Alex Brandon/AP, FILE

Chief Justice John Roberts, who wrote the opinion knocking down Biden's plan, found that precedent "requires that Congress speak clearly before a Department Secretary can unilaterally alter large sections of the American economy."

Khanna, on "This Week," took another view.

"We can have an argument that the HEROES Act passed in 2003 shortly after 9/11 was way too broad in giving that kind of authority to the president and the secretary. I don't believe it was the case. That's a legitimate argument. The place to make that argument is in the United States Congress," he said.

"It's not for unelected justices to override what Congress has passed. And that's what this court is doing. It's very dangerous," he continued. "They are basically reinterpreting congressional statute to fit their ideological preconceptions."

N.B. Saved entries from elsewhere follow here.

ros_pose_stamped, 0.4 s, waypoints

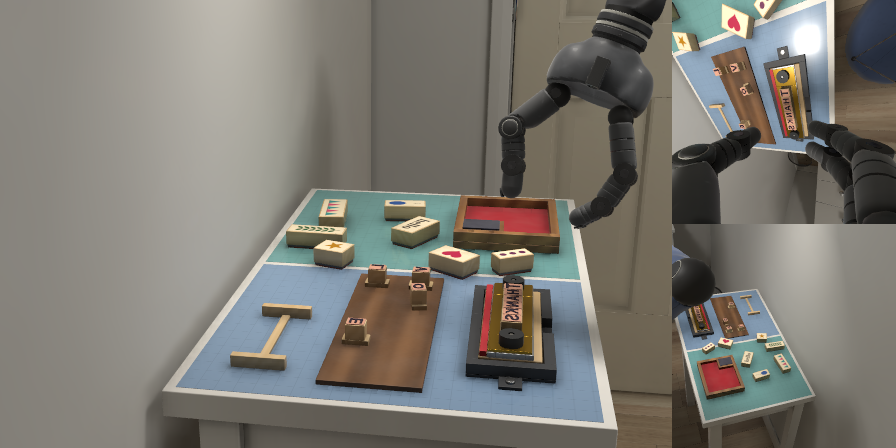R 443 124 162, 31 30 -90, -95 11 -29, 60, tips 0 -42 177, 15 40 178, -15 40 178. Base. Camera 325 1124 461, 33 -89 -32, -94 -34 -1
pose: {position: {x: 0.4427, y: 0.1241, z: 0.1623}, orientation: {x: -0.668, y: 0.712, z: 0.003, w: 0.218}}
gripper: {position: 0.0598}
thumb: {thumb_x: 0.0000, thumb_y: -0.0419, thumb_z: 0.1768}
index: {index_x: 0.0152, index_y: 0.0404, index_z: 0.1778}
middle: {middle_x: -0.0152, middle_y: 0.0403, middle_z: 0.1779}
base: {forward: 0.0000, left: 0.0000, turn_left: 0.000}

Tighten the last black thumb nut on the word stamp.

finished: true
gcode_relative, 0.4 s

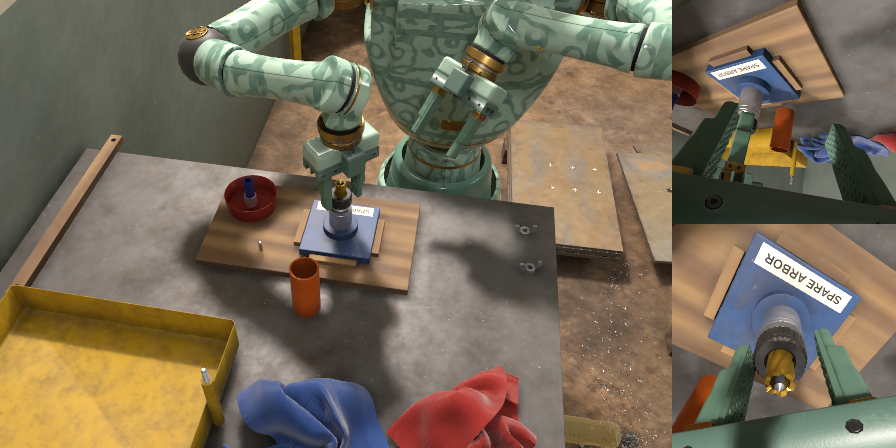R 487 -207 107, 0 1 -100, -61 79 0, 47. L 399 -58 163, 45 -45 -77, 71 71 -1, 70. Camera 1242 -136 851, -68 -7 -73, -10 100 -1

MORE: Biden outlines 'new path' to provide student loan relief after Supreme Court rejection


While the White House had long resisted discussing what other avenues they might pursue if the student loan cancellation program was rejected, the president on Friday said he will invoke the Higher Education Act to allow Education Secretary Miguel Cardona to "compromise, waive or release loans under certain circumstances."

But it's currently unclear how much forgiveness would be enacted under this strategy.

The White House will also implement a 12-month "on-ramp repayment program" during which the government will not refer borrowers who miss payments to credit agencies.


"This new path is legally sound," Biden said in remarks after the Supreme Court ruling. "It's going to take longer. And in my view, it's the best path that remains to student debt relief to as many borrowers as possible as quickly as possible."